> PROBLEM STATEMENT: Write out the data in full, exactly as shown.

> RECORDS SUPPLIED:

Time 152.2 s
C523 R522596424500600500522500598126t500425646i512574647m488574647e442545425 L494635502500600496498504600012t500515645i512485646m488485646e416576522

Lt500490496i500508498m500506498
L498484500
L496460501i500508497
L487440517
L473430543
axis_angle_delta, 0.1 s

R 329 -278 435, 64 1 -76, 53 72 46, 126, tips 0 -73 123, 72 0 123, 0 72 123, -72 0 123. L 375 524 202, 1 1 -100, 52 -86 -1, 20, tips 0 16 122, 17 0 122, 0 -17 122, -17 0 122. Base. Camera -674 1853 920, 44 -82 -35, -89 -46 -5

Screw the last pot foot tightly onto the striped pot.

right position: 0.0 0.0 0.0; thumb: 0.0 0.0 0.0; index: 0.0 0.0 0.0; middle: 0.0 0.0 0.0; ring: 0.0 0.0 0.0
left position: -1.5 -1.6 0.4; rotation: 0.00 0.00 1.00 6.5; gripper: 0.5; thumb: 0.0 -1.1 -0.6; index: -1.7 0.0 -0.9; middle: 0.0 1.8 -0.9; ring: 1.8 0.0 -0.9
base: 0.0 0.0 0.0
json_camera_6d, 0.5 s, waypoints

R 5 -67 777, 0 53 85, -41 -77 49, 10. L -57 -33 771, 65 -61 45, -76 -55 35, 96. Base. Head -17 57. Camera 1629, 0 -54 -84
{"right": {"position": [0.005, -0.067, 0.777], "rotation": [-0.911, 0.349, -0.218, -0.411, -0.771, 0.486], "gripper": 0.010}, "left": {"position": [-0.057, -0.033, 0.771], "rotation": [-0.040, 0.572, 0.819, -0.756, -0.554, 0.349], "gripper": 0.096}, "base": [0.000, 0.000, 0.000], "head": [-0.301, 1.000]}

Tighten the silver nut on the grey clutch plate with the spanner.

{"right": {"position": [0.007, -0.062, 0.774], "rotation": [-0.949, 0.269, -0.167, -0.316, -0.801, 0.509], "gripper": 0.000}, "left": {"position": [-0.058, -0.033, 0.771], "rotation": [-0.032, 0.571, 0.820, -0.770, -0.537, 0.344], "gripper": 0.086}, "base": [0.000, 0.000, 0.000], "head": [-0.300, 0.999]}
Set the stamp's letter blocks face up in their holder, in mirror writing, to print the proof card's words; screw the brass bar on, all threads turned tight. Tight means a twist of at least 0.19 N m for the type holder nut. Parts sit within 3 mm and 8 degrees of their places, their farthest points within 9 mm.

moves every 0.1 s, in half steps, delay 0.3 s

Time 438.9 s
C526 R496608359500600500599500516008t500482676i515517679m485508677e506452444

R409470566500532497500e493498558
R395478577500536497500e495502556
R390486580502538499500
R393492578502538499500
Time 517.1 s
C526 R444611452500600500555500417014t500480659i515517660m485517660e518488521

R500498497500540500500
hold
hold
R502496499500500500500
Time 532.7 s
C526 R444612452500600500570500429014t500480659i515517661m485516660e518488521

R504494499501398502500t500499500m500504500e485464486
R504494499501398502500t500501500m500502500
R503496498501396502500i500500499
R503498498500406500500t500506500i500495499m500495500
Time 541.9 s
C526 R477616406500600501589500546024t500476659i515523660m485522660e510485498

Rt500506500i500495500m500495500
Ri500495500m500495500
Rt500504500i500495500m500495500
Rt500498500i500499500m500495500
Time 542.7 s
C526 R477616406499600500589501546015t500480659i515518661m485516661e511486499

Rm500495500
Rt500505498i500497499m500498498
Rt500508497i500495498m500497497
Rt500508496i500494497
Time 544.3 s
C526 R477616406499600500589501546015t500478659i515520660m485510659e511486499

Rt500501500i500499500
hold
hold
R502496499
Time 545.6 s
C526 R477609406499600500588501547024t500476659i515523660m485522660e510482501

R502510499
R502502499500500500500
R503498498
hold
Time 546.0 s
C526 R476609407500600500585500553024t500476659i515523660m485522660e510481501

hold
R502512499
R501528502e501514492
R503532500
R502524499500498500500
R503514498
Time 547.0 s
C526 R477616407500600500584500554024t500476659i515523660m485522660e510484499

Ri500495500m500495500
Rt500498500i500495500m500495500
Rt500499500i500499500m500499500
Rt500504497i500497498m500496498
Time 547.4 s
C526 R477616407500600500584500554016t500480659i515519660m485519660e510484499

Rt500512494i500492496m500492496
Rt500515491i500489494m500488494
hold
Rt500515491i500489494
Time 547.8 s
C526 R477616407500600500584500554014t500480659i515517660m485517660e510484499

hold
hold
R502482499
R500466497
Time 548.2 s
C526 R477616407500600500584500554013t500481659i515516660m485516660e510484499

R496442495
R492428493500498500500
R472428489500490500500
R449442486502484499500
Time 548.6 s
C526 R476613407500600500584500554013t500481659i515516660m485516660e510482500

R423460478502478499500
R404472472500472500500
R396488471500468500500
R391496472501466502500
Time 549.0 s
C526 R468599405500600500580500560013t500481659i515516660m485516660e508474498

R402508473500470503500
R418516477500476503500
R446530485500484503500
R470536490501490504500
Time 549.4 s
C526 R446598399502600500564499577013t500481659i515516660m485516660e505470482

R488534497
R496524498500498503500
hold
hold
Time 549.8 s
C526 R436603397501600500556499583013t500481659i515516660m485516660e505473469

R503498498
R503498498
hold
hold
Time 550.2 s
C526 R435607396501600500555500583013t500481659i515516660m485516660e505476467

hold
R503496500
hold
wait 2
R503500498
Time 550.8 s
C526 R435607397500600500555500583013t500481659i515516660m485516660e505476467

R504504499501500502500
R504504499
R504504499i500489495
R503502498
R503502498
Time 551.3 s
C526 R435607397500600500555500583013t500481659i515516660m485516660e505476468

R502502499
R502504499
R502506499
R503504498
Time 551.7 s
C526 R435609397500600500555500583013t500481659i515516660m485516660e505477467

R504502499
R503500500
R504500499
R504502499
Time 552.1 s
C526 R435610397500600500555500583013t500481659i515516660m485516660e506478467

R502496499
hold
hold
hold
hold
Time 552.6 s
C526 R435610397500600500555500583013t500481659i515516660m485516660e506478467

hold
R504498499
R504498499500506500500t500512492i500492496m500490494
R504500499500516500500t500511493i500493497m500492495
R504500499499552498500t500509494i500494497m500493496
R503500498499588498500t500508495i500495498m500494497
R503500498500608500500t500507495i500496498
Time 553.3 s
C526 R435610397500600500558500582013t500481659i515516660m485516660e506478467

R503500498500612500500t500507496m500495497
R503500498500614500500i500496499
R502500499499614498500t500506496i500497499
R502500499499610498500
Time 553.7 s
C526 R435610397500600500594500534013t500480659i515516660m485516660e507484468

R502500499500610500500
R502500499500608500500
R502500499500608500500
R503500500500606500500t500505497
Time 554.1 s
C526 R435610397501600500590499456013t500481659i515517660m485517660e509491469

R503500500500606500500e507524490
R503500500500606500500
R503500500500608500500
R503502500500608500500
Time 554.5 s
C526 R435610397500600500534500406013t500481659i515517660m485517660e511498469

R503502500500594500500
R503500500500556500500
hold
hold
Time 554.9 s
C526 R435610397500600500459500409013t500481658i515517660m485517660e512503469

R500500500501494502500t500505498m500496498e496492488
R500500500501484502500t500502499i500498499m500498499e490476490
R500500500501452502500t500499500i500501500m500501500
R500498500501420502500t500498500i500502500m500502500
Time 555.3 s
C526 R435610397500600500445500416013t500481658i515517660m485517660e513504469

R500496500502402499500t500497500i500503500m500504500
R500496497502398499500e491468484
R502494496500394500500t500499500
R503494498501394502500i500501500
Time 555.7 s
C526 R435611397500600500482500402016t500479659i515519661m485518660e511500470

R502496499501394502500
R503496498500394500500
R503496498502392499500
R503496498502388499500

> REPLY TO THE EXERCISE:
Time 152.2 s
C523 R522596424500600500522500598126t500425646i512574647m488574647e442545425 L494635502500600496498504600012t500515645i512485646m488485646e416576522

Lt500490496i500508498m500506498
L498484500
L496460501i500508497
L487440517
L473430543
axis_angle_delta, 0.1 s

R 329 -278 435, 64 1 -76, 53 72 46, 126, tips 0 -73 123, 72 0 123, 0 72 123, -72 0 123. L 375 524 202, 1 1 -100, 52 -86 -1, 20, tips 0 16 122, 17 0 122, 0 -17 122, -17 0 122. Base. Camera -674 1853 920, 44 -82 -35, -89 -46 -5

Screw the last pot foot tightly onto the striped pot.

right position: 0.0 0.0 0.0; thumb: 0.0 0.0 0.0; index: 0.0 0.0 0.0; middle: 0.0 0.0 0.0; ring: 0.0 0.0 0.0
left position: -1.5 -1.6 0.4; rotation: 0.00 0.00 1.00 6.5; gripper: 0.5; thumb: 0.0 -1.1 -0.6; index: -1.7 0.0 -0.9; middle: 0.0 1.8 -0.9; ring: 1.8 0.0 -0.9
base: 0.0 0.0 0.0
json_camera_6d, 0.5 s, waypoints

R 5 -67 777, 0 53 85, -41 -77 49, 10. L -57 -33 771, 65 -61 45, -76 -55 35, 96. Base. Head -17 57. Camera 1629, 0 -54 -84
{"right": {"position": [0.005, -0.067, 0.777], "rotation": [-0.911, 0.349, -0.218, -0.411, -0.771, 0.486], "gripper": 0.010}, "left": {"position": [-0.057, -0.033, 0.771], "rotation": [-0.040, 0.572, 0.819, -0.756, -0.554, 0.349], "gripper": 0.096}, "base": [0.000, 0.000, 0.000], "head": [-0.301, 1.000]}

Tighten the silver nut on the grey clutch plate with the spanner.

{"right": {"position": [0.007, -0.062, 0.774], "rotation": [-0.949, 0.269, -0.167, -0.316, -0.801, 0.509], "gripper": 0.000}, "left": {"position": [-0.058, -0.033, 0.771], "rotation": [-0.032, 0.571, 0.820, -0.770, -0.537, 0.344], "gripper": 0.086}, "base": [0.000, 0.000, 0.000], "head": [-0.300, 0.999]}
Set the stamp's letter blocks face up in their holder, in mirror writing, to print the proof card's words; screw the brass bar on, all threads turned tight. Tight means a twist of at least 0.19 N m for the type holder nut. Parts sit within 3 mm and 8 degrees of their places, their farthest points within 9 mm.

moves every 0.1 s, in half steps, delay 0.3 s

Time 438.9 s
C526 R496608359500600500599500516008t500482676i515517679m485508677e506452444

R409470566500532497500e493498558
R395478577500536497500e495502556
R390486580502538499500
R393492578502538499500
Time 517.1 s
C526 R444611452500600500555500417014t500480659i515517660m485517660e518488521

R500498497500540500500
hold
hold
R502496499500500500500
Time 532.7 s
C526 R444612452500600500570500429014t500480659i515517661m485516660e518488521

R504494499501398502500t500499500m500504500e485464486
R504494499501398502500t500501500m500502500
R503496498501396502500i500500499
R503498498500406500500t500506500i500495499m500495500
Time 541.9 s
C526 R477616406500600501589500546024t500476659i515523660m485522660e510485498

Rt500506500i500495500m500495500
Ri500495500m500495500
Rt500504500i500495500m500495500
Rt500498500i500499500m500495500
Time 542.7 s
C526 R477616406499600500589501546015t500480659i515518661m485516661e511486499

Rm500495500
Rt500505498i500497499m500498498
Rt500508497i500495498m500497497
Rt500508496i500494497
Time 544.3 s
C526 R477616406499600500589501546015t500478659i515520660m485510659e511486499

Rt500501500i500499500
hold
hold
R502496499
Time 545.6 s
C526 R477609406499600500588501547024t500476659i515523660m485522660e510482501

R502510499
R502502499500500500500
R503498498
hold
Time 546.0 s
C526 R476609407500600500585500553024t500476659i515523660m485522660e510481501

hold
R502512499
R501528502e501514492
R503532500
R502524499500498500500
R503514498
Time 547.0 s
C526 R477616407500600500584500554024t500476659i515523660m485522660e510484499

Ri500495500m500495500
Rt500498500i500495500m500495500
Rt500499500i500499500m500499500
Rt500504497i500497498m500496498
Time 547.4 s
C526 R477616407500600500584500554016t500480659i515519660m485519660e510484499

Rt500512494i500492496m500492496
Rt500515491i500489494m500488494
hold
Rt500515491i500489494
Time 547.8 s
C526 R477616407500600500584500554014t500480659i515517660m485517660e510484499

hold
hold
R502482499
R500466497
Time 548.2 s
C526 R477616407500600500584500554013t500481659i515516660m485516660e510484499

R496442495
R492428493500498500500
R472428489500490500500
R449442486502484499500
Time 548.6 s
C526 R476613407500600500584500554013t500481659i515516660m485516660e510482500

R423460478502478499500
R404472472500472500500
R396488471500468500500
R391496472501466502500
Time 549.0 s
C526 R468599405500600500580500560013t500481659i515516660m485516660e508474498

R402508473500470503500
R418516477500476503500
R446530485500484503500
R470536490501490504500
Time 549.4 s
C526 R446598399502600500564499577013t500481659i515516660m485516660e505470482

R488534497
R496524498500498503500
hold
hold
Time 549.8 s
C526 R436603397501600500556499583013t500481659i515516660m485516660e505473469

R503498498
R503498498
hold
hold
Time 550.2 s
C526 R435607396501600500555500583013t500481659i515516660m485516660e505476467

hold
R503496500
hold
wait 2
R503500498
Time 550.8 s
C526 R435607397500600500555500583013t500481659i515516660m485516660e505476467

R504504499501500502500
R504504499
R504504499i500489495
R503502498
R503502498
Time 551.3 s
C526 R435607397500600500555500583013t500481659i515516660m485516660e505476468

R502502499
R502504499
R502506499
R503504498
Time 551.7 s
C526 R435609397500600500555500583013t500481659i515516660m485516660e505477467

R504502499
R503500500
R504500499
R504502499
Time 552.1 s
C526 R435610397500600500555500583013t500481659i515516660m485516660e506478467

R502496499
hold
hold
hold
hold
Time 552.6 s
C526 R435610397500600500555500583013t500481659i515516660m485516660e506478467

hold
R504498499
R504498499500506500500t500512492i500492496m500490494
R504500499500516500500t500511493i500493497m500492495
R504500499499552498500t500509494i500494497m500493496
R503500498499588498500t500508495i500495498m500494497
R503500498500608500500t500507495i500496498
Time 553.3 s
C526 R435610397500600500558500582013t500481659i515516660m485516660e506478467

R503500498500612500500t500507496m500495497
R503500498500614500500i500496499
R502500499499614498500t500506496i500497499
R502500499499610498500
Time 553.7 s
C526 R435610397500600500594500534013t500480659i515516660m485516660e507484468

R502500499500610500500
R502500499500608500500
R502500499500608500500
R503500500500606500500t500505497
Time 554.1 s
C526 R435610397501600500590499456013t500481659i515517660m485517660e509491469

R503500500500606500500e507524490
R503500500500606500500
R503500500500608500500
R503502500500608500500
Time 554.5 s
C526 R435610397500600500534500406013t500481659i515517660m485517660e511498469

R503502500500594500500
R503500500500556500500
hold
hold
Time 554.9 s
C526 R435610397500600500459500409013t500481658i515517660m485517660e512503469

R500500500501494502500t500505498m500496498e496492488
R500500500501484502500t500502499i500498499m500498499e490476490
R500500500501452502500t500499500i500501500m500501500
R500498500501420502500t500498500i500502500m500502500
Time 555.3 s
C526 R435610397500600500445500416013t500481658i515517660m485517660e513504469

R500496500502402499500t500497500i500503500m500504500
R500496497502398499500e491468484
R502494496500394500500t500499500
R503494498501394502500i500501500
Time 555.7 s
C526 R435611397500600500482500402016t500479659i515519661m485518660e511500470

R502496499501394502500
R503496498500394500500
R503496498502392499500
R503496498502388499500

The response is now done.